SalemNews.com, Salem, MA

Opinion

December 5, 2009

Analysis: Insider, centerfold lead in race for Kennedy seat

BOSTON (AP) — The race for a Senate seat once held by John Quincy Adams, Daniel Webster, John F. Kennedy and "liberal lion" Edward M. Kennedy is shaping up as a battle of relative national unknowns, led by a state Democratic insider and a Republican lawmaker perhaps best known as a male centerfold and father of an "American Idol" contestant.

It should be a monumental race, given that the winner will replace a man President Barack Obama eulogized as "the greatest legislator of our time." But the campaign, whose top contenders will be decided in Tuesday's special primary election, has been curiously low on wattage.

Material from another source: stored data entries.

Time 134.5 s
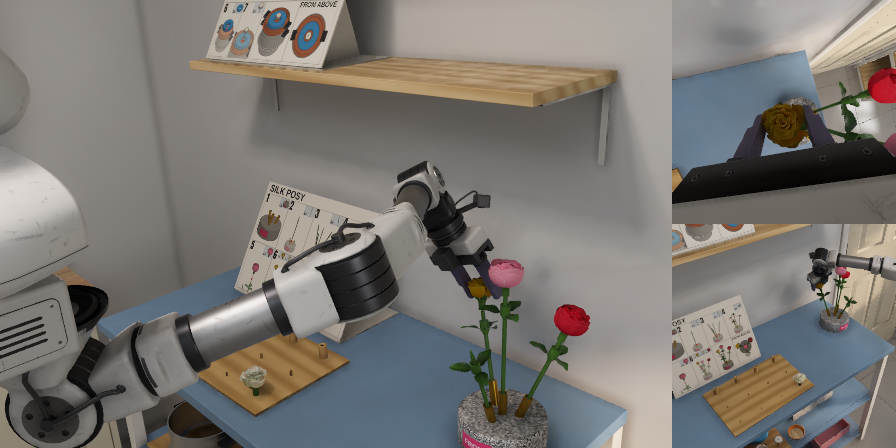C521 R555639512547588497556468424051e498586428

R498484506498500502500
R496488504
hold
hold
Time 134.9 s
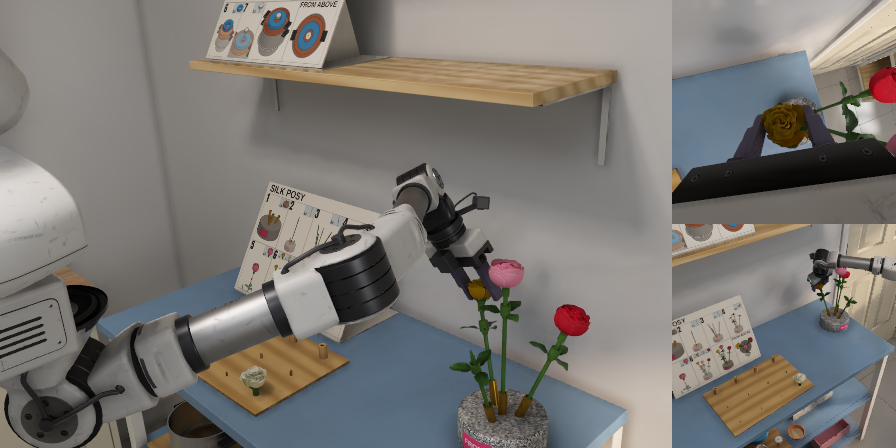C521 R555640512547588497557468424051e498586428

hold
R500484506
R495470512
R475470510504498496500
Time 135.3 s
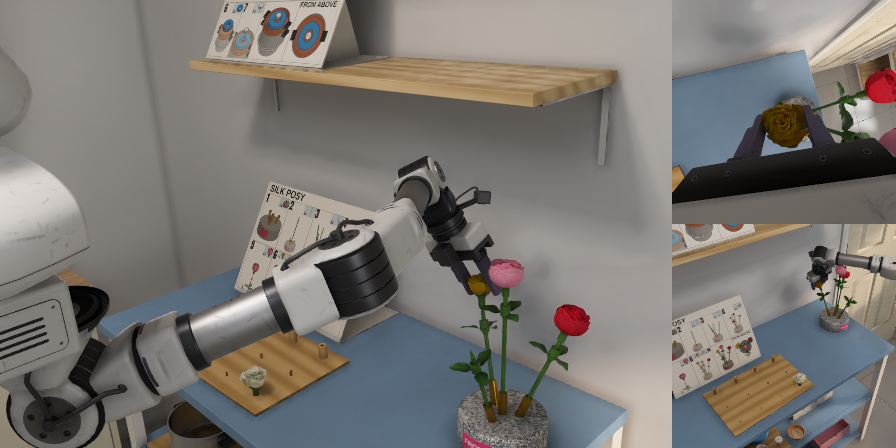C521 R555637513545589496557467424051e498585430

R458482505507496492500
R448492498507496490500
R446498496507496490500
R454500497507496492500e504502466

"I won't say I'm surprised, but I'm disappointed," said Marc Landy, a political science professor at Boston College. "Part of it comes from having an election at this awkward time. Election Day has its own dignity; it's an occasion. Right now, it's off season. That takes away a lot of the luster."

Attorney General Martha Coakley leads the field among Ted Kennedy's fellow Democrats. The 56-year-old has targeted women and abortion rights supporters even while asking the broader electorate to make a gender-blind evaluation of her résumé that includes stints as a federal prosecutor, district attorney and, since 2007, the state's top law-enforcement officer.

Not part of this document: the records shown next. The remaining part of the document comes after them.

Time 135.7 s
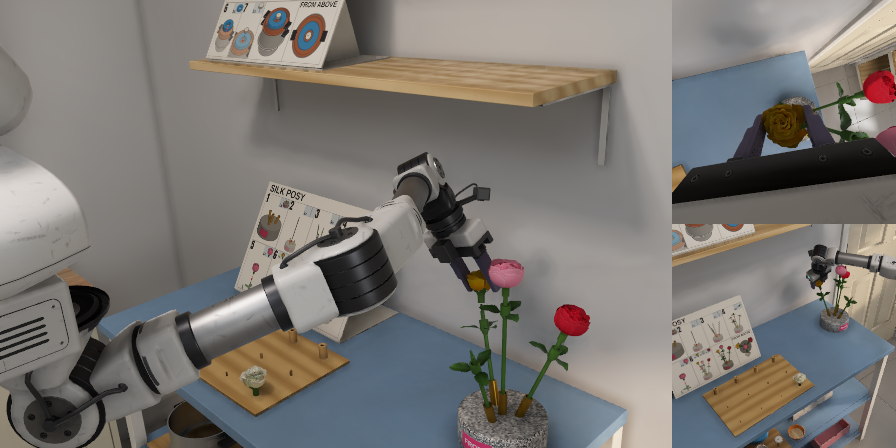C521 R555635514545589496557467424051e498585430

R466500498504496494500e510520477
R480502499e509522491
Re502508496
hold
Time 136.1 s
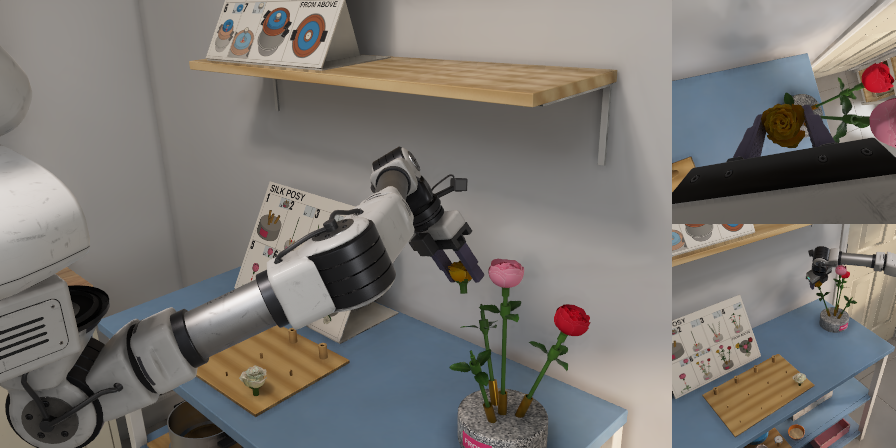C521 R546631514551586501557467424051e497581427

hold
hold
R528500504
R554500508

The likely Republican nominee, state Sen. Scott Brown, is an attorney, lieutenant colonel in the Army National Guard and triathlete whose personal life has proved ripe for tabloid fodder. Brown's wife is a Boston TV reporter who once appeared in a bikini in a music video. His elder daughter, Ayla, was a semifinalist in the 2006 "Idol" televised talent show.

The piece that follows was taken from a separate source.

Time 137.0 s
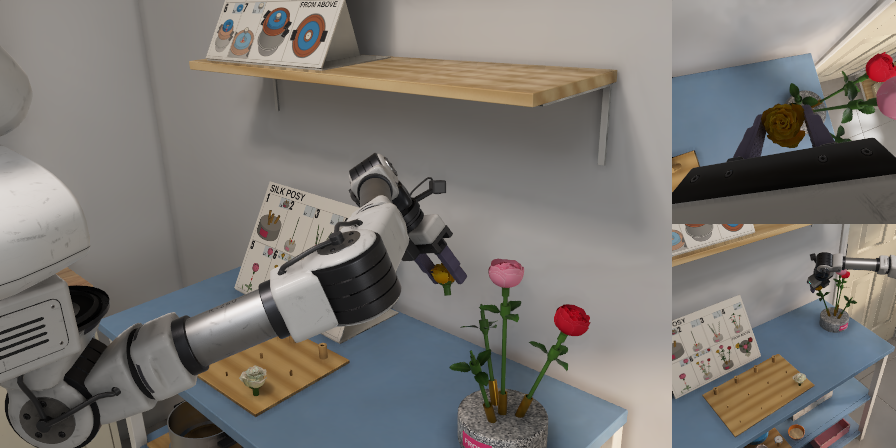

The general election between the two party nominees will be Jan. 19. The seat has been held on an interim basis by Paul G. Kirk Jr., the former Democratic National Committee chairman.

When Kennedy died in August at age 77 of brain cancer, local politicos projected a battle royale to succeed him. But one by one, the most likely inheritors of the Camelot legacy stepped aside.

Kennedy's widow, Vicki, proclaimed, "There's only one Sen. Kennedy," and former Rep. Joseph P. Kennedy II — the son of the late Robert F. Kennedy — said the best way for him to contribute was to remain atop his nonprofit energy company.

On the Democratic side, Coakley is trailed in polls by Congressman Michael Capuano of Somerville, nonprofit co-founder Alan Khazei and Boston Celtics co-owner Stephen Pagliuca.

Capuano, a six-term congressman, has taken the unusual tack of campaigning as a Washington insider. He is employing a thread-the-needle strategy of targeting the relatively small crowd of party loyalists expected to vote in the primary, prompting Coakley to move even further to the left.

On the Republican side, Brown is leading businessman and attorney Jack E. Robinson.

Robinson, 49, has become a perennial candidate after unsuccessful Senate, House and secretary of state campaigns. His 2000 campaign nose-dived after he issued a pre-emptive report listing a series of legal problems. Landy thinks the GOP nominee could inject some vigor into the general election race, as Brown was already doing Thursday when he criticized Coakley for saying she was open to a war tax to pay for a troop increase in Afghanistan.

"When the Bush administration was in and the (Iraq) war dominated, it was hard for a Republican to say anything that voters here wanted to hear," Landy said. "This administration has taken positions that are very unpopular. That means Scott Brown will have the ear of the voters."

¢¢¢

Glen Johnson is an Associated Press political writer.